Prof Husain claims to have searched through many archives—a long list is given—and then selected 150 Persian and Urdu documents for this book, which, he asserts, commemorates the 150th anniversary of the momentous events of 1857. I imagine, if asked, Prof Husain would describe his book as consisting of a detailed introductory essay in Urdu, translated into English for the larger public, followed by 150 selected documents, also translated into English for the general good. It would sound like a most commendable project; unfortunately, it has been executed deplorably.

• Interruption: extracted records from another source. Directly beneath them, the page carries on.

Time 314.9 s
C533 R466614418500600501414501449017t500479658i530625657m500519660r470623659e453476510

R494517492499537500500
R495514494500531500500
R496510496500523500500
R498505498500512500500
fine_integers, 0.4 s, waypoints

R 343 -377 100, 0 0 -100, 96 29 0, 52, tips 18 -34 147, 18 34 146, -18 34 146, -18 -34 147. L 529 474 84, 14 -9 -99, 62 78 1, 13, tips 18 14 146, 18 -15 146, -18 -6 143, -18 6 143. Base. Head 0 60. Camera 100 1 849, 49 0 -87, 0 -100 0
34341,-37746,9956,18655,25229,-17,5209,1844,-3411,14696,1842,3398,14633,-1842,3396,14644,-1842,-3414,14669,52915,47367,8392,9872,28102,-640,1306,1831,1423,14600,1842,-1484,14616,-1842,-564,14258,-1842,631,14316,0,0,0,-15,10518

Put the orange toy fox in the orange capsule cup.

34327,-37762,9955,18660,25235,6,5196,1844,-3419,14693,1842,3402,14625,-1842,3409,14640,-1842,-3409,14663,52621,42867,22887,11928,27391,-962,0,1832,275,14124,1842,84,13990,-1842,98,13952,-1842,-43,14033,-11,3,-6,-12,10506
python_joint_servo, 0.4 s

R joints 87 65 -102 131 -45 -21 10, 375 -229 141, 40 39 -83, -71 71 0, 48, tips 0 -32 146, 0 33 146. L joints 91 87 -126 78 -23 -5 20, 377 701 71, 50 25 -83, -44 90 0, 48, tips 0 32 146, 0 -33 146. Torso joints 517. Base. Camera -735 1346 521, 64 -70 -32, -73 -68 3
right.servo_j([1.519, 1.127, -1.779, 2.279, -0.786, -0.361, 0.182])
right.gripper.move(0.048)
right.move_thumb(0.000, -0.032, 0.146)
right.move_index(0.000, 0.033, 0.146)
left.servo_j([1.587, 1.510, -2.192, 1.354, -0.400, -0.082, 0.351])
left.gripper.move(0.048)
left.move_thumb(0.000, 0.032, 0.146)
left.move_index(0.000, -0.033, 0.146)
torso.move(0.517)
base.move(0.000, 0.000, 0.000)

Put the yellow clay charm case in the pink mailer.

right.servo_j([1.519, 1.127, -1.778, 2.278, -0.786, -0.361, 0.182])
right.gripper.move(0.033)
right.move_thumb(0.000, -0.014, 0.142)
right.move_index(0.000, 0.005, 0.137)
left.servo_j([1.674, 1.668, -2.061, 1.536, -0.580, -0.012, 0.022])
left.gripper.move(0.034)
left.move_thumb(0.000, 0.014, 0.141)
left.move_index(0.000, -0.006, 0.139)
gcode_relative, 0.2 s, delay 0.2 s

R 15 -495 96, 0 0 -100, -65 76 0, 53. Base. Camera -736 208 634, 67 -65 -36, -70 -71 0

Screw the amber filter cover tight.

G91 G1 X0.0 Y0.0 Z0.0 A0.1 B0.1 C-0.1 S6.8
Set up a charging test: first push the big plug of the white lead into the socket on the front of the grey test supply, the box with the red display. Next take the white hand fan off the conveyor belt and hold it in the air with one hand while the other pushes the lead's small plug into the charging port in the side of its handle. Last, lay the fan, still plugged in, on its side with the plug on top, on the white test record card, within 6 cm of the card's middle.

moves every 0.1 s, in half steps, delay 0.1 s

In the introduction, Prof Husain has many axes to grind, and he grinds them well: historians don’t know Urdu and Persian; archives are not properly maintained; archivists fail to do the minimum; ICHR ignores its academic mission; Aligarh Muslim University and the Jamia Millia fall short in historical research. To all that I say: well and good--for a few of them are my ‘axes’ too. But then I wait for him to tell me the first important thing in any anthology: the over-arching or defining purpose behind it. Surprisingly, he never bothers with that issue, except to say that he was instructed by a friend to not miss the chance of publishing a book at the 150th anniversary of the events of 1857. He never lays out in any fashion his criteria for the selections he has made.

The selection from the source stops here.